Einkaufsführer für den Straßenbau Deutschland

Geringer Kurvenradius
Besondere Bauhöhe für die Gleitwand

VK Bund (Beschl. v. 08.03.2022, Az.: VK 2-16/22)
Im Zuge der Fahrbahnsanierung sollten auch die Fahrzeugrückhaltesysteme im Mittelstreifen einer Autobahn ausgetauscht werden. Die Baustelle stellte dabei erhöhte Anforderungen an die Ausführung der Arbeiten, denn in diesem Abschnitt von gut einem Kilometer Länge liegt eine Kurve mit Gefälle, die einen besonderen Unfallschwerpunkt bildet. Ursprünglich wurde die Stecke vor fast 90 Jahren errichtet und wurde vor 30 Jahren auf sechs Fahrspuren ausgebaut. Dabei weist die Kurve nun gemessen an den Mindeststandards der Richtlinie für die Anlage von Autobahnen (RAA) einen zu engen Kurvenradius bei gleichzeitig zu geringer Querneigung und einer zu hohen Längsneigung auf, woraus sich Probleme für die Fahrbahnentwässerung ergeben. Deswegen verlangt der Auftraggeber, hier abweichend von den aktuellen Richtlinien eine höhere Betongleitwand zu errichten.

Ein Bieter sieht das als eine unzulässige Wettbewerbsbeschränkung an, weil entsprechend hohe Wände von nur einem einzigen Hersteller angeboten würden. Er ist der Ansicht, dass es ausreichen müsse, Betongleitwände anzubieten, die den heutigen Richtlinien entsprechen. Nach abschlägiger Antwort auf seine diesbezügliche Bieterfrage reicht er einen Nachprüfungsantrag ein.

Er bleibt erfolglos.

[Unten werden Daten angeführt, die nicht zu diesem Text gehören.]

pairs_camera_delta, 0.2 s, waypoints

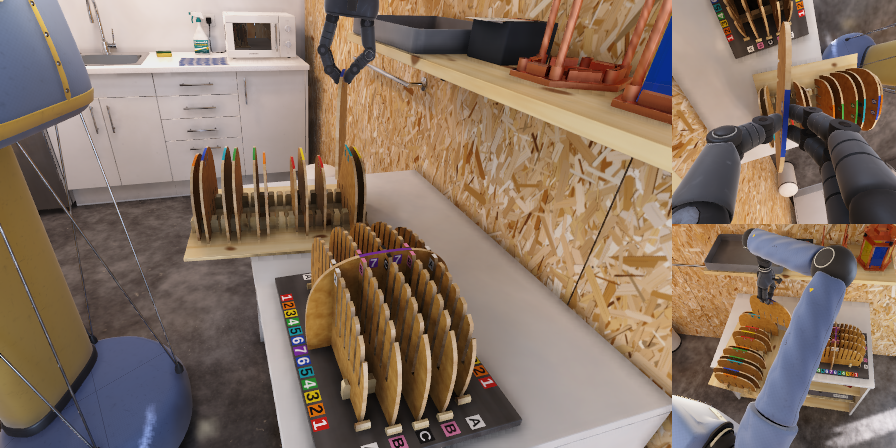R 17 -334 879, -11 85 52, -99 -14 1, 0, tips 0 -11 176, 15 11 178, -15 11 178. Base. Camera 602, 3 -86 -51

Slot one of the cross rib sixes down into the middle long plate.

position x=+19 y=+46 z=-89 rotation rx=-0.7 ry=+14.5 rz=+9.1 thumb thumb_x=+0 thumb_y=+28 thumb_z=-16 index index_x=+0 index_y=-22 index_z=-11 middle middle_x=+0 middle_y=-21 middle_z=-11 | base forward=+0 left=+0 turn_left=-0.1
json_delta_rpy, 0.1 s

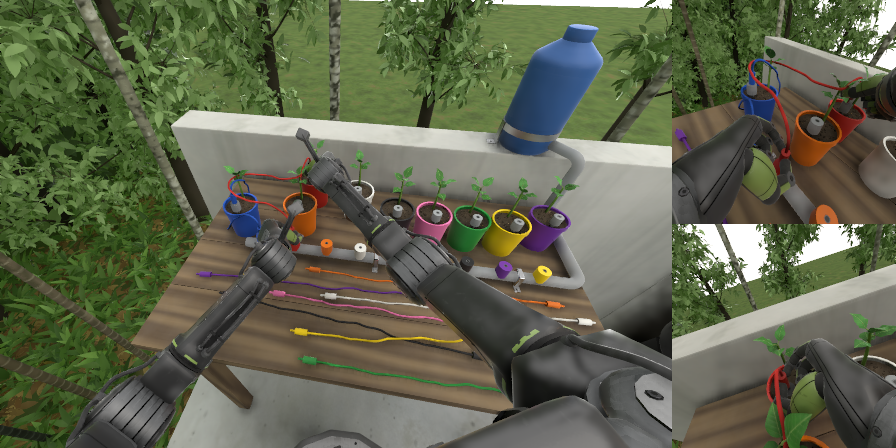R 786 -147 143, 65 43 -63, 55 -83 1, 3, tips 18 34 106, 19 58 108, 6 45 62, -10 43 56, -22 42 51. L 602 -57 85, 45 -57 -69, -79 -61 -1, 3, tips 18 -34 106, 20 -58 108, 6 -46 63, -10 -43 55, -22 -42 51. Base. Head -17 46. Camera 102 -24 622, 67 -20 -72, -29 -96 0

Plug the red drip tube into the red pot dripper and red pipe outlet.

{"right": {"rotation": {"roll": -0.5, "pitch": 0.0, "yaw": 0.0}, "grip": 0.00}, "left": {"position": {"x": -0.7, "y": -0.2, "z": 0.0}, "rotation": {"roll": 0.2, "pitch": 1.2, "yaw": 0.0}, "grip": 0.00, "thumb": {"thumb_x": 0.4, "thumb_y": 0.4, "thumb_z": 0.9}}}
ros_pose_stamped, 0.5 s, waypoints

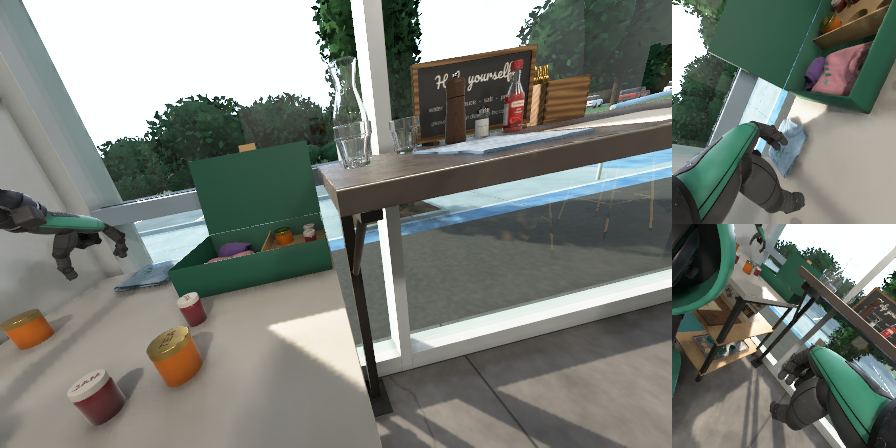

Der Auftraggeber konnte darlegen, dass der geringe noch zur Verfügung stehende Platz es nicht möglich macht, Gleitwände des Wirkbereichs W3 aufzustellen, wie es eigentlich aufgrund der Unfallhäufigkeit geboten wäre. Auch sei es wegen deren größerer Breite nicht möglich, Systeme der Aufhalteklassen größer H2 zu verbauen. Deswegen entschied sich der Auftraggeber für einen Kompromiss: Wirkbereich W1 mit Aufhalteklasse H2, jedoch mit atypisch größerer Bauhöhe, um das Überkippen von (insbesondere Gefahrgut-)LKW zu verhindern, was wegen des angrenzenden Wasserschutzgebietes erforderlich ist. Diese Kompromisslösung erscheint der Vergabekammer einleuchtend und vom Auftragsbestimmungsrecht gedeckt. Sie rechtfertigt die Abweichung von aktuellen Richtlinien.